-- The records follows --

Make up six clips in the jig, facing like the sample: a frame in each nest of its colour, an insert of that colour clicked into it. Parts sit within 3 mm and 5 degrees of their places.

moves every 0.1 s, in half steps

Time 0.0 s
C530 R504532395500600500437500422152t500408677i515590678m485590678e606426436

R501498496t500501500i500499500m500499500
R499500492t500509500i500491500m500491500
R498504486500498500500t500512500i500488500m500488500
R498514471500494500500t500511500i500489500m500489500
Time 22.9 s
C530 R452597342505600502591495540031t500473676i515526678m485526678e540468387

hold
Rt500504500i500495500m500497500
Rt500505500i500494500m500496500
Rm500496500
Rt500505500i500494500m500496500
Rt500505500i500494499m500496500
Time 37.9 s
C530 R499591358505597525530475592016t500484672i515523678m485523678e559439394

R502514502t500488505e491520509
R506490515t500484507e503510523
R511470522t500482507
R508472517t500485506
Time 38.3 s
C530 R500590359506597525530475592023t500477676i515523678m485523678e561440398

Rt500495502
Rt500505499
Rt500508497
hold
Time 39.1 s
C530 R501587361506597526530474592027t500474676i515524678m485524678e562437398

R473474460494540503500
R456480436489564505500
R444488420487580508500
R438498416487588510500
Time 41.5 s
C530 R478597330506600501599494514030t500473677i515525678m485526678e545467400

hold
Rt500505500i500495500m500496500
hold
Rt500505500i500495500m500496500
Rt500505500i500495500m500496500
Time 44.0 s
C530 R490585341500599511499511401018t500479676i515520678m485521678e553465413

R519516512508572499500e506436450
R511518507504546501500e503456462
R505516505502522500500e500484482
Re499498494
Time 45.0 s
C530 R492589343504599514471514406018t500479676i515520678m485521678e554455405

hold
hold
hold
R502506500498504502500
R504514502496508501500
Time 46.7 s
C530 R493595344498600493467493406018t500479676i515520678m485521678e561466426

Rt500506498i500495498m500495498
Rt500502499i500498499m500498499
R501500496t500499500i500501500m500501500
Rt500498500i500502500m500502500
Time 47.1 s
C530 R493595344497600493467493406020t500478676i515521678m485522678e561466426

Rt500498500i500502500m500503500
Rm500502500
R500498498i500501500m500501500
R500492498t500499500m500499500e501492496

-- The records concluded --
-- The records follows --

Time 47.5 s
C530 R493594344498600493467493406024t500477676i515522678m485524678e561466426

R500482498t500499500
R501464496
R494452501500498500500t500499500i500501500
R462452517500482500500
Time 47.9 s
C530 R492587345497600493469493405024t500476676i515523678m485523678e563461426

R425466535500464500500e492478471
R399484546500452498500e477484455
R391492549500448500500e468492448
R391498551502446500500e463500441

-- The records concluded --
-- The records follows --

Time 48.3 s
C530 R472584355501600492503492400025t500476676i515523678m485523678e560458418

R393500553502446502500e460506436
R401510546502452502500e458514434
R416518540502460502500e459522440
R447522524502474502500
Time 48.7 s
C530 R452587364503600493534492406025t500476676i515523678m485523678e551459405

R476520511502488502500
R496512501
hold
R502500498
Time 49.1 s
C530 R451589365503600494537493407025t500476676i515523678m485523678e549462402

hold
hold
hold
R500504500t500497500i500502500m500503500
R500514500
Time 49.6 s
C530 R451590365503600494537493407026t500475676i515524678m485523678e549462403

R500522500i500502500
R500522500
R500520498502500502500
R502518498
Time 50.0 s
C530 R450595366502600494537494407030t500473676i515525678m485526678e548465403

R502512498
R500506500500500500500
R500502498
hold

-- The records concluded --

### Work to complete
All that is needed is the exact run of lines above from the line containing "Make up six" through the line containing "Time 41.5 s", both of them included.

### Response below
Make up six clips in the jig, facing like the sample: a frame in each nest of its colour, an insert of that colour clicked into it. Parts sit within 3 mm and 5 degrees of their places.

moves every 0.1 s, in half steps

Time 0.0 s
C530 R504532395500600500437500422152t500408677i515590678m485590678e606426436

R501498496t500501500i500499500m500499500
R499500492t500509500i500491500m500491500
R498504486500498500500t500512500i500488500m500488500
R498514471500494500500t500511500i500489500m500489500
Time 22.9 s
C530 R452597342505600502591495540031t500473676i515526678m485526678e540468387

hold
Rt500504500i500495500m500497500
Rt500505500i500494500m500496500
Rm500496500
Rt500505500i500494500m500496500
Rt500505500i500494499m500496500
Time 37.9 s
C530 R499591358505597525530475592016t500484672i515523678m485523678e559439394

R502514502t500488505e491520509
R506490515t500484507e503510523
R511470522t500482507
R508472517t500485506
Time 38.3 s
C530 R500590359506597525530475592023t500477676i515523678m485523678e561440398

Rt500495502
Rt500505499
Rt500508497
hold
Time 39.1 s
C530 R501587361506597526530474592027t500474676i515524678m485524678e562437398

R473474460494540503500
R456480436489564505500
R444488420487580508500
R438498416487588510500
Time 41.5 s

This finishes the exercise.